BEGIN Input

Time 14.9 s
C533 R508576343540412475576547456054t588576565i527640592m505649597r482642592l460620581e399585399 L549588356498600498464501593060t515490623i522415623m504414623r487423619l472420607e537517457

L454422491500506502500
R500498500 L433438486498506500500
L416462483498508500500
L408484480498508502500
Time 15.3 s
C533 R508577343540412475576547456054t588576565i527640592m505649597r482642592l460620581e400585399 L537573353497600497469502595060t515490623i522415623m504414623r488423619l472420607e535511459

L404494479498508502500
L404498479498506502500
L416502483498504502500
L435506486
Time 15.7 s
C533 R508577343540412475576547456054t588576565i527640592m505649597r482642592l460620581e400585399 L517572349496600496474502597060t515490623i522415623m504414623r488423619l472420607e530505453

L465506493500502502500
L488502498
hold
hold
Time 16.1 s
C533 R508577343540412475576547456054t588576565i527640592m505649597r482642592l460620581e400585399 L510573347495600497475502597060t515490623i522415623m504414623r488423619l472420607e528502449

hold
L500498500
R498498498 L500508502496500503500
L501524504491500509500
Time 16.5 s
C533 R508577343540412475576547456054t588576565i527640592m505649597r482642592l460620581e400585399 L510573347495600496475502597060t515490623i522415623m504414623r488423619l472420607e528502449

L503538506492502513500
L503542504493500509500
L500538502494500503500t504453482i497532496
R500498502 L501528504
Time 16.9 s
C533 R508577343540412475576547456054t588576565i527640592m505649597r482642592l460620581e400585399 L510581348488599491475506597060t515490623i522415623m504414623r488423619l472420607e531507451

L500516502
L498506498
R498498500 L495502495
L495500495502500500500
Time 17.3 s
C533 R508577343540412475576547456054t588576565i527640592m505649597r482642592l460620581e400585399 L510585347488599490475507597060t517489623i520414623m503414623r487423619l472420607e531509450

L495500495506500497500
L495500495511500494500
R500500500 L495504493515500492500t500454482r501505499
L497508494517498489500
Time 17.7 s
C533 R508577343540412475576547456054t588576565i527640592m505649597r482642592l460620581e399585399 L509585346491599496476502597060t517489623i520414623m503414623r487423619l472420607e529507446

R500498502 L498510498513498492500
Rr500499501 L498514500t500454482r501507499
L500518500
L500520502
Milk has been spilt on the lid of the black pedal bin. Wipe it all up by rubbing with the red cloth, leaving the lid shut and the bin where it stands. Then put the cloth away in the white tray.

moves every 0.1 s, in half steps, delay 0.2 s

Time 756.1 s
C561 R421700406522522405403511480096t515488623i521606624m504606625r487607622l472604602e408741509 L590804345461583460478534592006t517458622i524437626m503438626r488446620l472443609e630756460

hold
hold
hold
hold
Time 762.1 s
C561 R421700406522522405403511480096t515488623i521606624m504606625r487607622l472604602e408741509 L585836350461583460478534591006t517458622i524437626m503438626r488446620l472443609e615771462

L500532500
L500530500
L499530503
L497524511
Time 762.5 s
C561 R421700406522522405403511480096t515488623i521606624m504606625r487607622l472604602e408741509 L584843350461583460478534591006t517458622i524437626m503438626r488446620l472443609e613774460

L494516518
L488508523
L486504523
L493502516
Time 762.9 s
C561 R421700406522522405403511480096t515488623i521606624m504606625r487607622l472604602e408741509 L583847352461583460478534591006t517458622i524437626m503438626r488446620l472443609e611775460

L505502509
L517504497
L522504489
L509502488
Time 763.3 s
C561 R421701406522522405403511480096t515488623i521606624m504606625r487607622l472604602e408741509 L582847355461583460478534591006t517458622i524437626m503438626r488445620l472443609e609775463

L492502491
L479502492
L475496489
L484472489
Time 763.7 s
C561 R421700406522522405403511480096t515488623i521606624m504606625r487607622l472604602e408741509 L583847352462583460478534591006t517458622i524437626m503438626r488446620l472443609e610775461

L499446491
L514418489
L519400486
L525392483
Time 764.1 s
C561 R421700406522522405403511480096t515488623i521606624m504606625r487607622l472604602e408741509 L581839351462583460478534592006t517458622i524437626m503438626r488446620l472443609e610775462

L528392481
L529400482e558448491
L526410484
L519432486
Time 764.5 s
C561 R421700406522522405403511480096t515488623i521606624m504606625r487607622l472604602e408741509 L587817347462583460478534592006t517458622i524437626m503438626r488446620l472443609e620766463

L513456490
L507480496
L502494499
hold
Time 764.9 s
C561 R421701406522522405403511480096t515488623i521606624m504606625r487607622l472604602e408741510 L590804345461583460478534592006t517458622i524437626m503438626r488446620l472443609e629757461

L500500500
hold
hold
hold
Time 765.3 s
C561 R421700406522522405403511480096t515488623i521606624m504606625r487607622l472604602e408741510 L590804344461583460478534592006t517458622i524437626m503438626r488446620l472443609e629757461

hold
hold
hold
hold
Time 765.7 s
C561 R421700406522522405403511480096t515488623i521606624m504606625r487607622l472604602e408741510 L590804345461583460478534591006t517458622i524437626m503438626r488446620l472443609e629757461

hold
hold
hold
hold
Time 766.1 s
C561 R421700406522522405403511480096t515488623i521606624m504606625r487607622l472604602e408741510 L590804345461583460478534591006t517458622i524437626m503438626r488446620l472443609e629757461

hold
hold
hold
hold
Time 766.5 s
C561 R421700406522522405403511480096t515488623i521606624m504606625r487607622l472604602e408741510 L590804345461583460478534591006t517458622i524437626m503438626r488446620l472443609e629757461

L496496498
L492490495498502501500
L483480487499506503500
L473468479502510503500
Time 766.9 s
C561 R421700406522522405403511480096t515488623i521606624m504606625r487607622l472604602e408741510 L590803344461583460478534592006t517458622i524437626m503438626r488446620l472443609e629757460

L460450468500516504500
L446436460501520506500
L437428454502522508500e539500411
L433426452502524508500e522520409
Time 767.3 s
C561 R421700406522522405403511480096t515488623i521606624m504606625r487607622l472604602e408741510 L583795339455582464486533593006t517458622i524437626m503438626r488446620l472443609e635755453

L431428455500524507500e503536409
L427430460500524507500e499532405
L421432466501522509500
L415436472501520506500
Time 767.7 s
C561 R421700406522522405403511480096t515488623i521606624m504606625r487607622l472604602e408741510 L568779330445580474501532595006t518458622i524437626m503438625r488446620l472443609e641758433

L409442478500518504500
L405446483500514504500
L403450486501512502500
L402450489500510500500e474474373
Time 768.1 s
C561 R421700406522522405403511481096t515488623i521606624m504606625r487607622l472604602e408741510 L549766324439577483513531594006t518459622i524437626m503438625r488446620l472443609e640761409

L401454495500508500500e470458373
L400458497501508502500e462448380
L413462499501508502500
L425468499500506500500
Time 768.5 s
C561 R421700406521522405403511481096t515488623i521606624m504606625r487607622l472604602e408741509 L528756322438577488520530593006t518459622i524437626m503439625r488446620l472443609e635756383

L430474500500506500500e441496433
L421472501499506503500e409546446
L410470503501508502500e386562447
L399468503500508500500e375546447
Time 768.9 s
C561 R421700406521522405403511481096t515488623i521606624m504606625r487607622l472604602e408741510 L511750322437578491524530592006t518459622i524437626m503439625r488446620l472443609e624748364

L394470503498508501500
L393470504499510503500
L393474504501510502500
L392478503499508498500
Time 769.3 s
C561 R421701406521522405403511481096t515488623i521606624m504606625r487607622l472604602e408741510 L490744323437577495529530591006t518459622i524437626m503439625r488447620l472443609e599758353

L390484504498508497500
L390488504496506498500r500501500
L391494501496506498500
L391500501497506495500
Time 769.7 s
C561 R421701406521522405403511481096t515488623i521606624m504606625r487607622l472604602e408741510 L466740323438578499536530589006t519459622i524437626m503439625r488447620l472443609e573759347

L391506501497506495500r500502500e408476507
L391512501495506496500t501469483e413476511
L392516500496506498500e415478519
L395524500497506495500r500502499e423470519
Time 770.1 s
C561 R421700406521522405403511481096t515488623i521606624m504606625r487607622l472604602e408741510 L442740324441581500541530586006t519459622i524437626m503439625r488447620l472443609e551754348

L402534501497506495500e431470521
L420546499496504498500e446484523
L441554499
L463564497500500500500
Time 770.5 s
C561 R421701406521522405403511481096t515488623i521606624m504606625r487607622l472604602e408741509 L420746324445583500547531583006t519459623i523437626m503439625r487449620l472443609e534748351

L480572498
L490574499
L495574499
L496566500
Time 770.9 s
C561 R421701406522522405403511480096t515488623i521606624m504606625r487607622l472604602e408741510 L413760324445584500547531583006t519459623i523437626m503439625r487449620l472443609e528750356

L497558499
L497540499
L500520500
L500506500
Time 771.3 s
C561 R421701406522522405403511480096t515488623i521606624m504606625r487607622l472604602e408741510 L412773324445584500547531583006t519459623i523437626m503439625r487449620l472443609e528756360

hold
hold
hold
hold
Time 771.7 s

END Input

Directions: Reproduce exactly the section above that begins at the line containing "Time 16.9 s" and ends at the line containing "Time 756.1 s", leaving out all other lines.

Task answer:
Time 16.9 s
C533 R508577343540412475576547456054t588576565i527640592m505649597r482642592l460620581e400585399 L510581348488599491475506597060t515490623i522415623m504414623r488423619l472420607e531507451

L500516502
L498506498
R498498500 L495502495
L495500495502500500500
Time 17.3 s
C533 R508577343540412475576547456054t588576565i527640592m505649597r482642592l460620581e400585399 L510585347488599490475507597060t517489623i520414623m503414623r487423619l472420607e531509450

L495500495506500497500
L495500495511500494500
R500500500 L495504493515500492500t500454482r501505499
L497508494517498489500
Time 17.7 s
C533 R508577343540412475576547456054t588576565i527640592m505649597r482642592l460620581e399585399 L509585346491599496476502597060t517489623i520414623m503414623r487423619l472420607e529507446

R500498502 L498510498513498492500
Rr500499501 L498514500t500454482r501507499
L500518500
L500520502
Milk has been spilt on the lid of the black pedal bin. Wipe it all up by rubbing with the red cloth, leaving the lid shut and the bin where it stands. Then put the cloth away in the white tray.

moves every 0.1 s, in half steps, delay 0.2 s

Time 756.1 s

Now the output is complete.